Date:
Alex Kolker, Community Impact Manager for Education for the United Way of the Quad Cities Area, submitted this guest blog. If you’d like to submit a guest blog about your community, contact Phyllis Jordan at pjordan@thehatchergroup.com.
We are very excited to be a finalist in this year’s All-American City Grade-Level Reading competition.
As a single metro area made up of five separate cities (in two different states), we have a lot of different programs, agencies, and school initiatives which address school readiness, summer learning, school attendance, and grade-level reading, but these programs are all separate. There is no single over-arching plan or goal.

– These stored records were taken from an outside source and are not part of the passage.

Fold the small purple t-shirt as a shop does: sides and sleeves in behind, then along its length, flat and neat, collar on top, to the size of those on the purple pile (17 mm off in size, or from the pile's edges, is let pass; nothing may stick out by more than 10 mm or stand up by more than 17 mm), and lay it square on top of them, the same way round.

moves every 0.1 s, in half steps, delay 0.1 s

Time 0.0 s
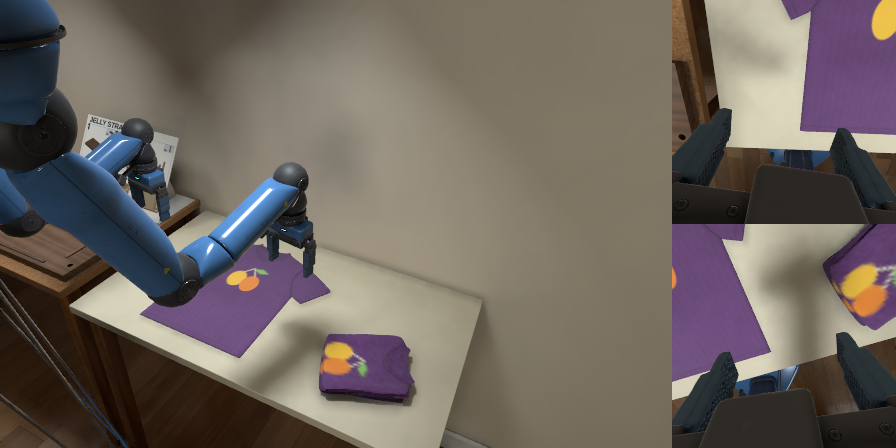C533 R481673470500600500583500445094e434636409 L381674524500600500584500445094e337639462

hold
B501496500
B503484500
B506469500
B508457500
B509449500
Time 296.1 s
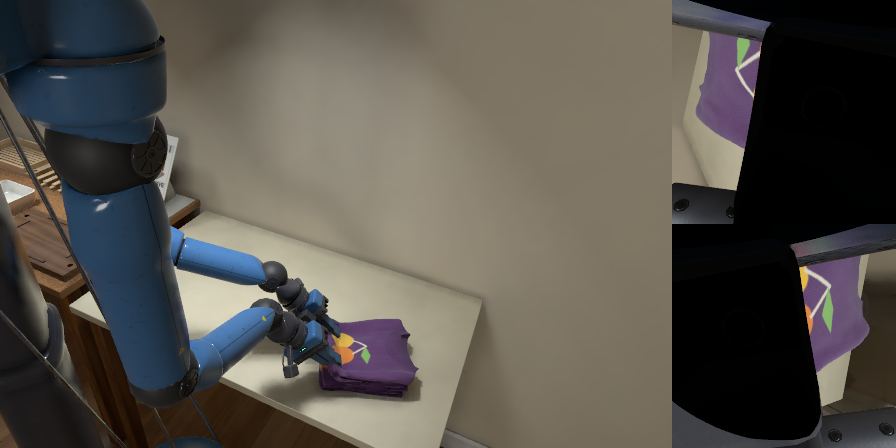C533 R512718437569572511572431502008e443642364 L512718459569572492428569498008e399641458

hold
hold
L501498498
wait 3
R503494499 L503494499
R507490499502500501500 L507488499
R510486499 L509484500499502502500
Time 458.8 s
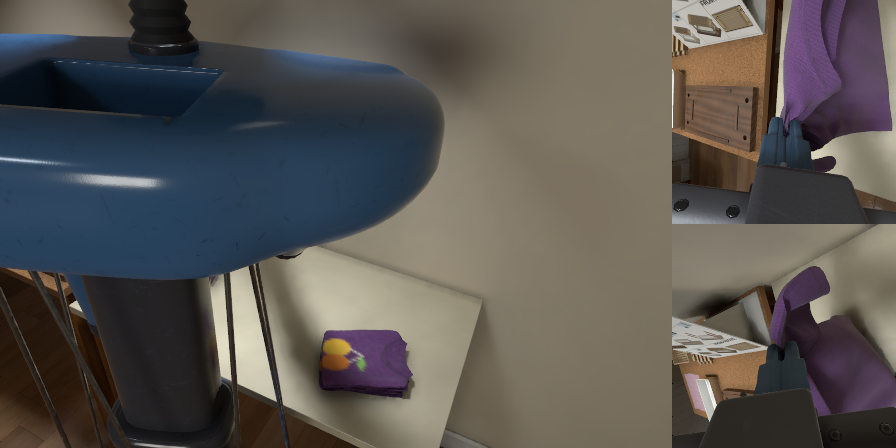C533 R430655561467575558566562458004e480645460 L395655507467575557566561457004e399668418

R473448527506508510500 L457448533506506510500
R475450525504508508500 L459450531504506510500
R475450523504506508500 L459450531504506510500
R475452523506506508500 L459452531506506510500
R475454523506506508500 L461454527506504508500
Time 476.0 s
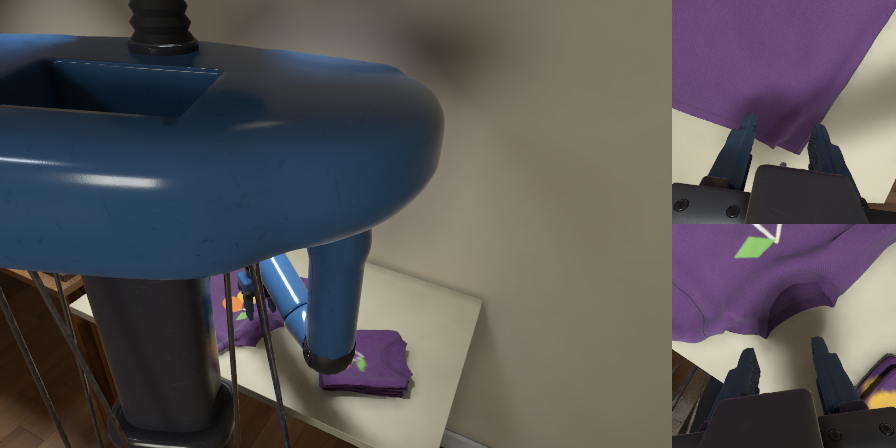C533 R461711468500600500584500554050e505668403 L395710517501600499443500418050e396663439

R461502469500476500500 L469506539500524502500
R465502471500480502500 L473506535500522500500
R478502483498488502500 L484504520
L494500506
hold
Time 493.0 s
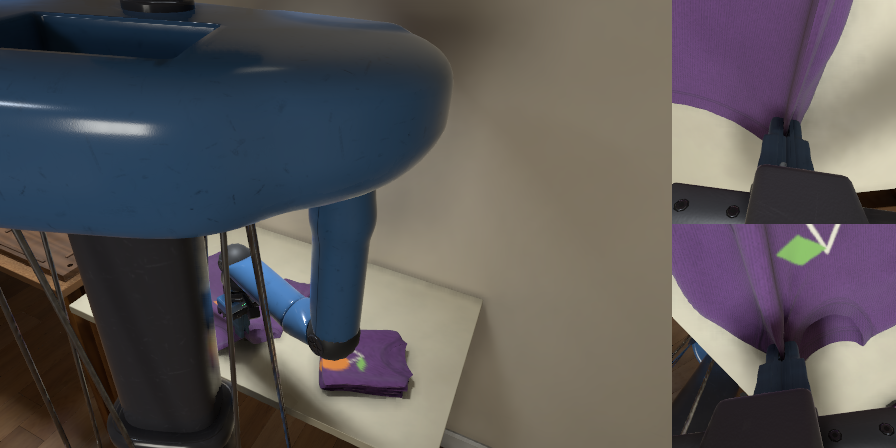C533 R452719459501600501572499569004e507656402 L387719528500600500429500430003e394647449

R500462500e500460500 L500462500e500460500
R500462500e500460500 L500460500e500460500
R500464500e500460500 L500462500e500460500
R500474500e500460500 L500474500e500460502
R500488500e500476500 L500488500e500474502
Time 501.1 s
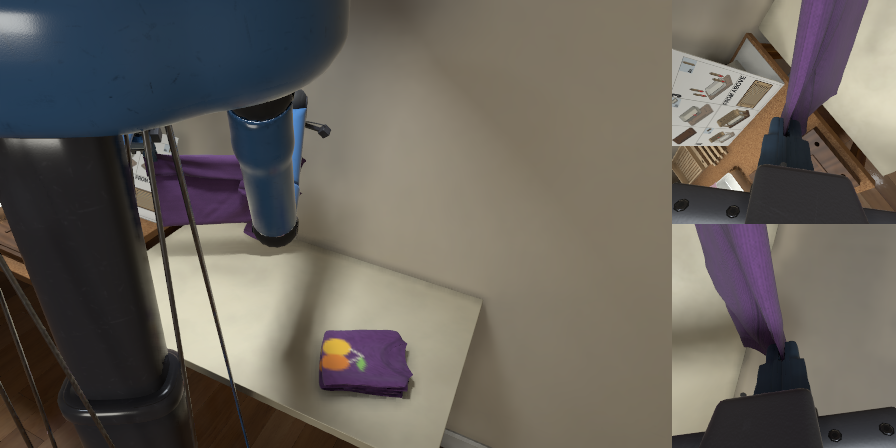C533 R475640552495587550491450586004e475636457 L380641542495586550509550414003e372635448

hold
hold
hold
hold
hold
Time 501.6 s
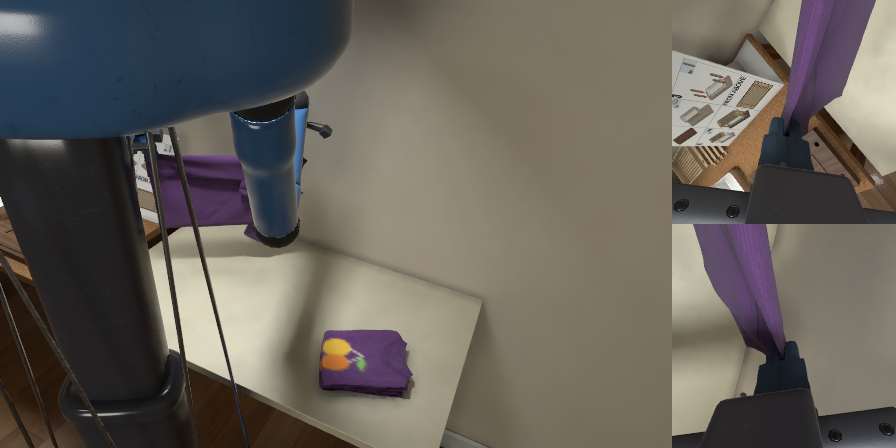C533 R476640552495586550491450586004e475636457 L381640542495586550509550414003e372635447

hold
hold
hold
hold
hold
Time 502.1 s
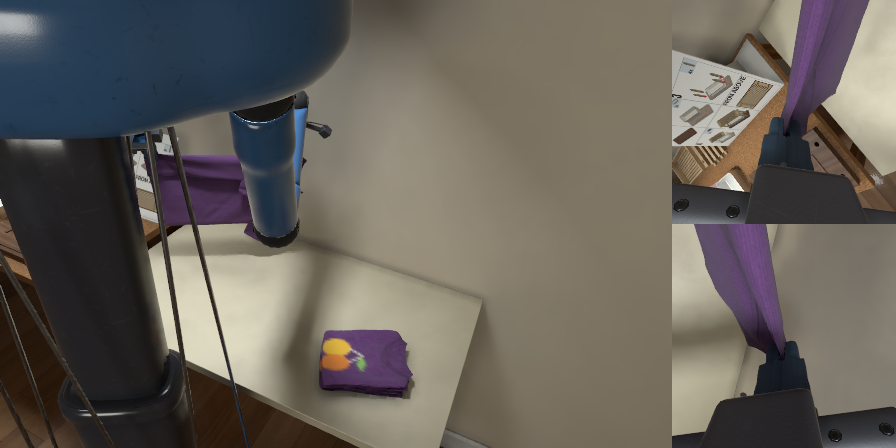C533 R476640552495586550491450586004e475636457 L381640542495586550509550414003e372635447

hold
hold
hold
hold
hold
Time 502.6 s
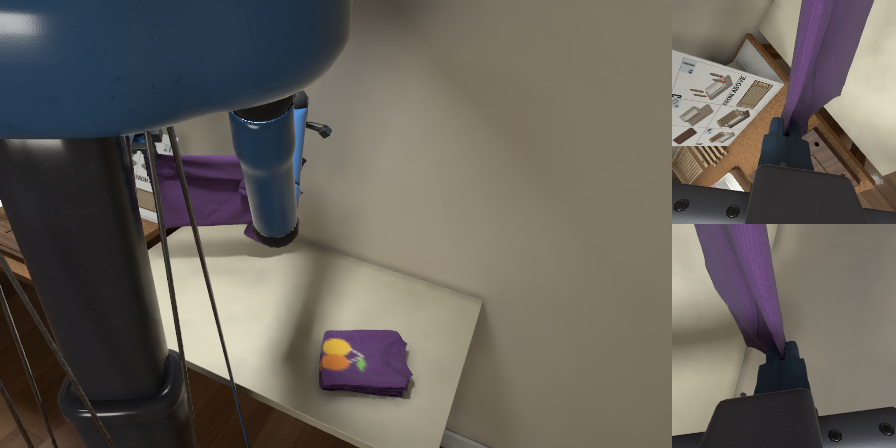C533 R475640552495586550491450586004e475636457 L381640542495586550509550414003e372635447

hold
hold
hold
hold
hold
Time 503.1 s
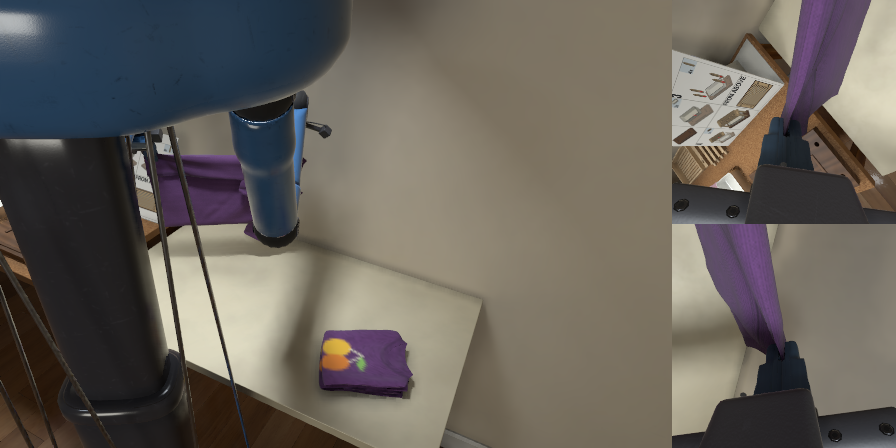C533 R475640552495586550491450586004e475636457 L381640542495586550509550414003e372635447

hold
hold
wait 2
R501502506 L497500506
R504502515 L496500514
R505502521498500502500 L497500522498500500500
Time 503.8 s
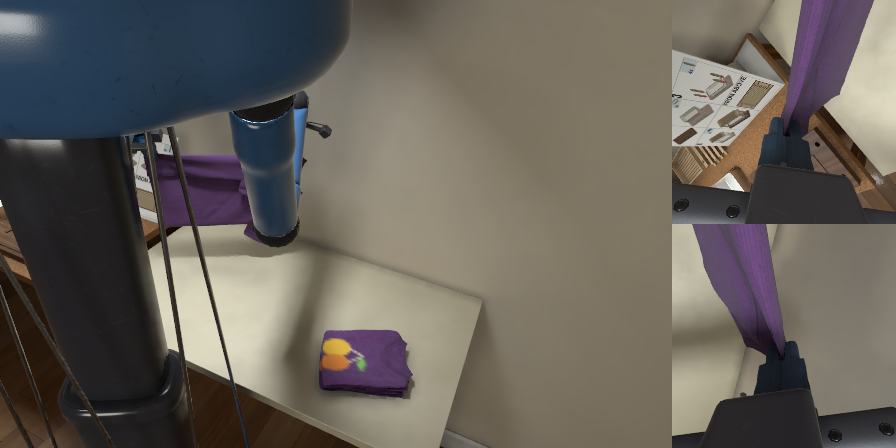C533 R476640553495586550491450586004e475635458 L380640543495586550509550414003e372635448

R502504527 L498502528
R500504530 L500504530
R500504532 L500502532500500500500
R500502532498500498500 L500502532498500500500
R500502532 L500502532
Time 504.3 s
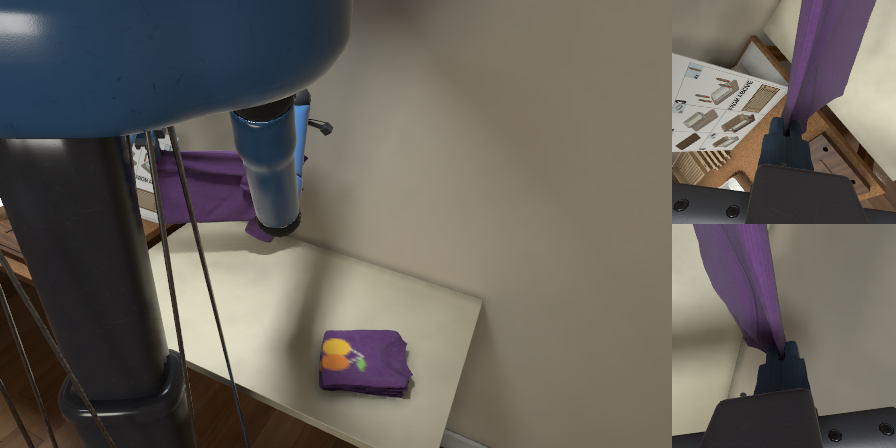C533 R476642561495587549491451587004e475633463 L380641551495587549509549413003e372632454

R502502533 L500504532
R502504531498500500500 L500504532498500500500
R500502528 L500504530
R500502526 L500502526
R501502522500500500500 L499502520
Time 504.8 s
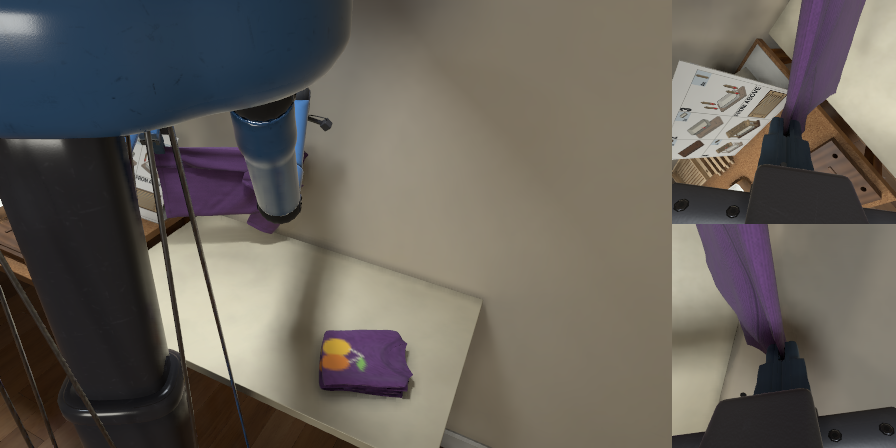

The All-American City Award competition gave us a chance to bring all of these stakeholders to the table. There were 25 agencies and community leaders in all, including school superintendents and assistant superintendents, librarians, early learning specialists, truancy officers, social service providers, and government officials.
For three months, this group met, hammering out a plan to address grade-level reading. In the Quad Cities, minority and low-income students are much less likely to be reading at grade level by the third grade. Our goal is to eliminate this achievement gap by the year 2020.
Our approach is not to replace any existing program, or to create new programs that would just compete with what is already working in the community. Instead, we have created an overall framework, based on the Collective Impact model, which would help the existing programs work together: sharing resources, combining services, and serving a larger percentage of the population more effectively.
Because we are not creating new programs, our plan can achieve our results without extensive costs. We will not need substantial new resources. On the contrary: our plan is to help use local resources more efficiently so that we can serve more children for less cost.
Our local United Way is currently researching ways to implement the plan in our community, whether we are selected as an All-American City or not.
We’d like to thank all of the Quad Cities organizations and individuals who helped up put our plan together. And we are looking forward to the conference, to see what other communities have come up with.
Most of all, we are grateful to the All-American City group for helping us galvanize the Quad Cities around this vital issue.